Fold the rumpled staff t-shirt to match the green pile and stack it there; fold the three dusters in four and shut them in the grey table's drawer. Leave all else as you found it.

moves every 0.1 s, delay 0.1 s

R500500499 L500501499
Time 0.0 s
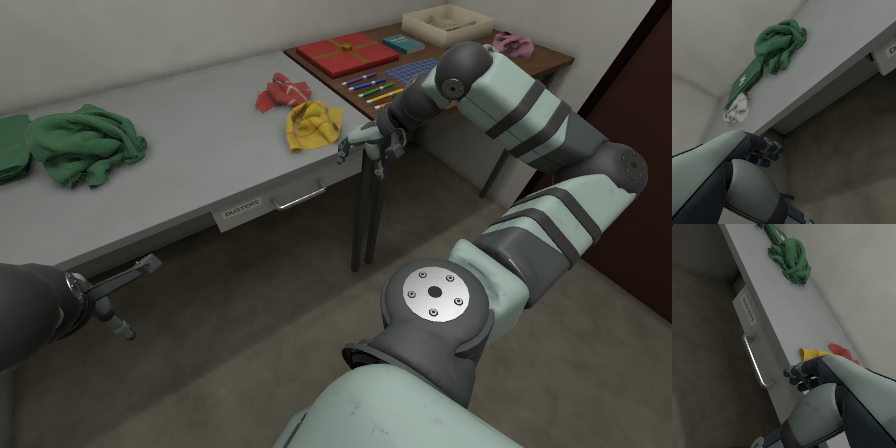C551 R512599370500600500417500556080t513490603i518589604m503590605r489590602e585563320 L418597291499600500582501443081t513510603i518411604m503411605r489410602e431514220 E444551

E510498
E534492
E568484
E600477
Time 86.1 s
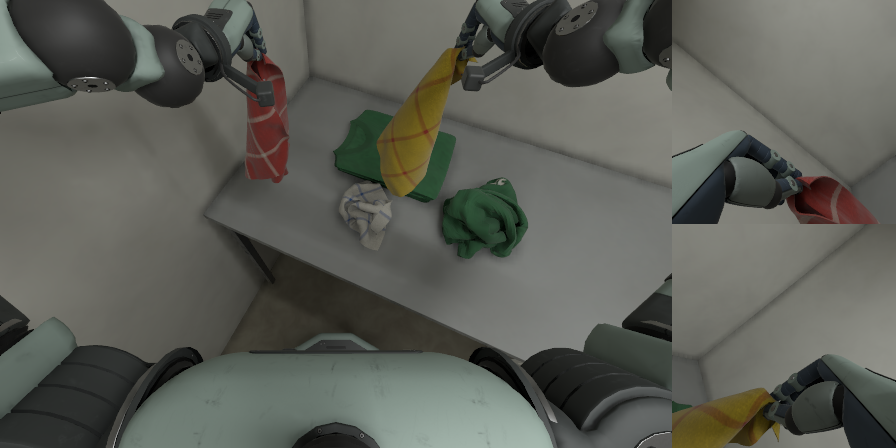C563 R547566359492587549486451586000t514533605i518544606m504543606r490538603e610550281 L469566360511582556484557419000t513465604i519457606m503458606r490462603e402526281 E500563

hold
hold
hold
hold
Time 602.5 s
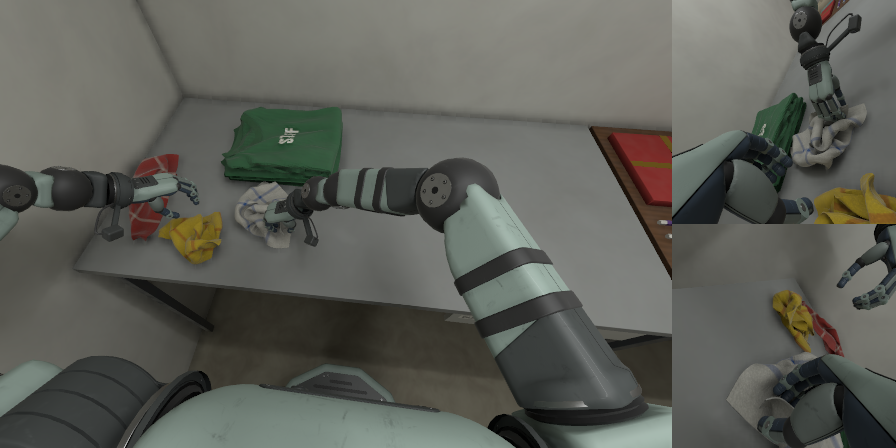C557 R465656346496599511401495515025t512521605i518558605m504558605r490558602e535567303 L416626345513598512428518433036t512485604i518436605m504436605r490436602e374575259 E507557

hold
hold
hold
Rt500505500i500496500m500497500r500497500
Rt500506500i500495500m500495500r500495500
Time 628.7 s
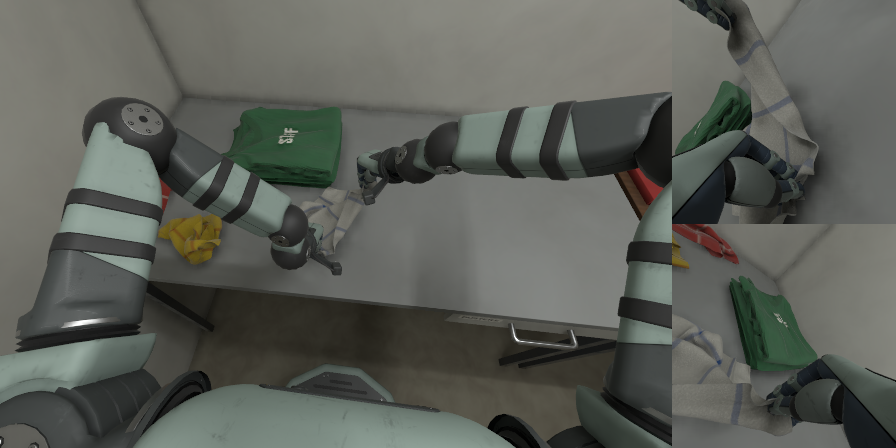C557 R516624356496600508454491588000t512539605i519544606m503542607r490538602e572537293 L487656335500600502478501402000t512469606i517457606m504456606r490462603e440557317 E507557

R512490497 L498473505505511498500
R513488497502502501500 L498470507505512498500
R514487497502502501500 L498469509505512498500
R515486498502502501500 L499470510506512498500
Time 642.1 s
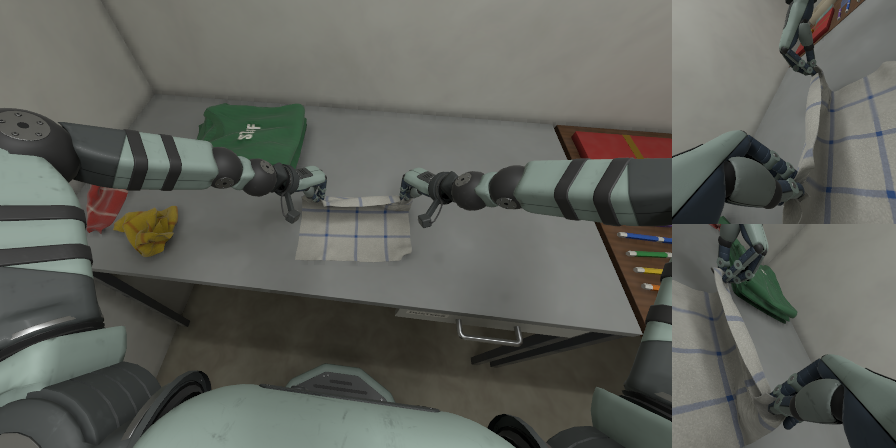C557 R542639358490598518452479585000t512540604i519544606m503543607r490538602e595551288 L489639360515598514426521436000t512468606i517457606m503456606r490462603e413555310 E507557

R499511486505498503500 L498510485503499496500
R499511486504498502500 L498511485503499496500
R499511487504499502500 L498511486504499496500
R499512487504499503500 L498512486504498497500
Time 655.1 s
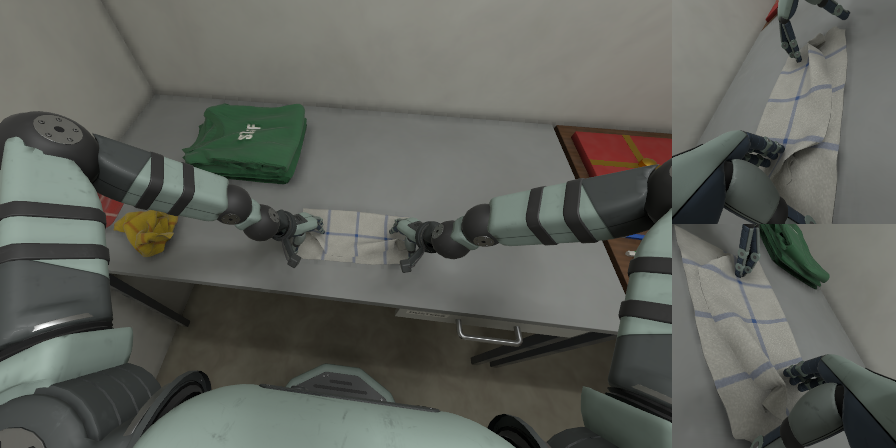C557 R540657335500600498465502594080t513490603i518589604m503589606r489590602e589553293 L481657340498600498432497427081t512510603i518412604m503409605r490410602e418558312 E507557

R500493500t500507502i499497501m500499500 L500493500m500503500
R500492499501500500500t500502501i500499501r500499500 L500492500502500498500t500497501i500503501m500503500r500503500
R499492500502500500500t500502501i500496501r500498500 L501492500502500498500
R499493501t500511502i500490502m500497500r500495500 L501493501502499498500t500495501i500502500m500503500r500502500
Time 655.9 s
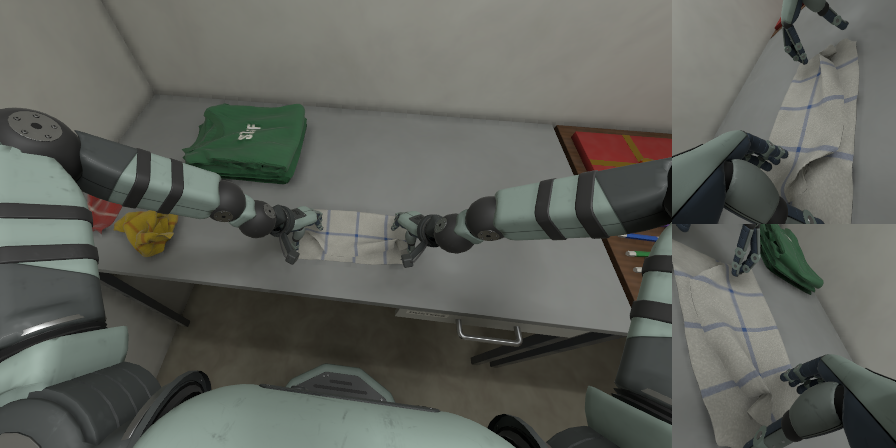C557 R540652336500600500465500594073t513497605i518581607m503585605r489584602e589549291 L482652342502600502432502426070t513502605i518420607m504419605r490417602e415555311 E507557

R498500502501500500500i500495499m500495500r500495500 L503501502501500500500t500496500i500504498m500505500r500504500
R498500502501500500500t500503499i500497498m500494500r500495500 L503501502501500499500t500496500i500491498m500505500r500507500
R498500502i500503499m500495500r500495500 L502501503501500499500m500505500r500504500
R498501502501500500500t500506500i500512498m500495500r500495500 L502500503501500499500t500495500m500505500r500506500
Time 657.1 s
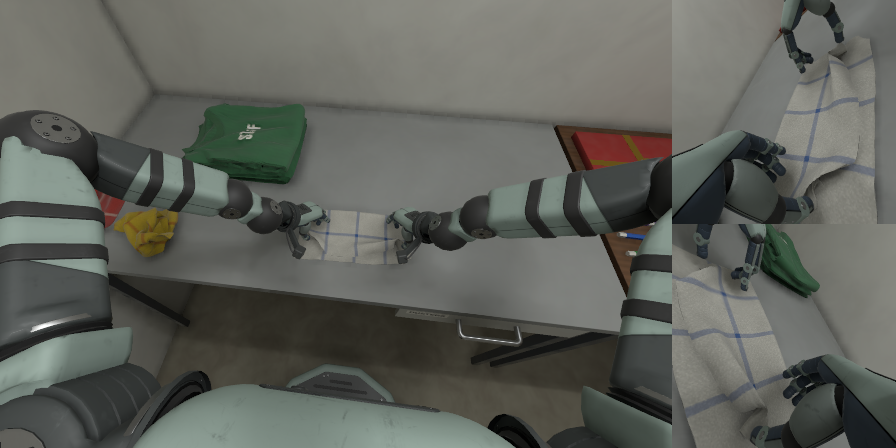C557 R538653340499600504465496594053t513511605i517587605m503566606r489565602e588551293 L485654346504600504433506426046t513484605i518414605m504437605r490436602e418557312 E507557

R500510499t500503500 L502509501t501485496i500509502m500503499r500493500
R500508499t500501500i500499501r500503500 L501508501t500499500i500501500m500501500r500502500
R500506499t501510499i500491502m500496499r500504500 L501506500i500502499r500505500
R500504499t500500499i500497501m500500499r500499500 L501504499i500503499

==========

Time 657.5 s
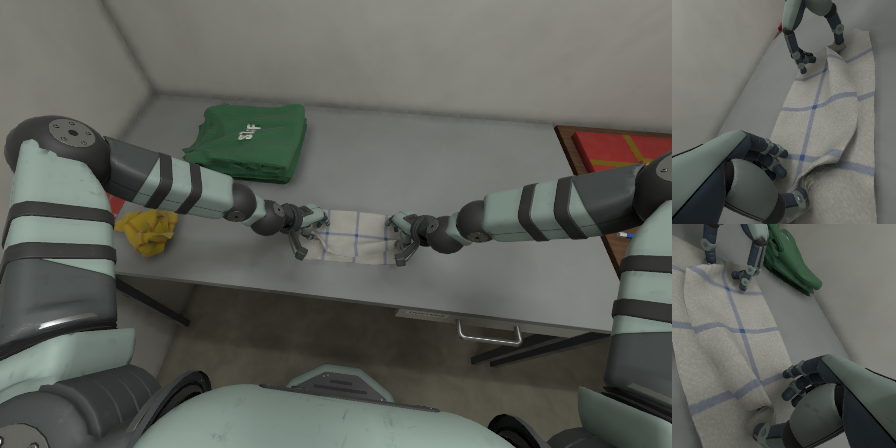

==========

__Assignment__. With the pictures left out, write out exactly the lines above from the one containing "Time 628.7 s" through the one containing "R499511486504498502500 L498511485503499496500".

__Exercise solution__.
Time 628.7 s
C557 R516624356496600508454491588000t512539605i519544606m503542607r490538602e572537293 L487656335500600502478501402000t512469606i517457606m504456606r490462603e440557317 E507557

R512490497 L498473505505511498500
R513488497502502501500 L498470507505512498500
R514487497502502501500 L498469509505512498500
R515486498502502501500 L499470510506512498500
Time 642.1 s
C557 R542639358490598518452479585000t512540604i519544606m503543607r490538602e595551288 L489639360515598514426521436000t512468606i517457606m503456606r490462603e413555310 E507557

R499511486505498503500 L498510485503499496500
R499511486504498502500 L498511485503499496500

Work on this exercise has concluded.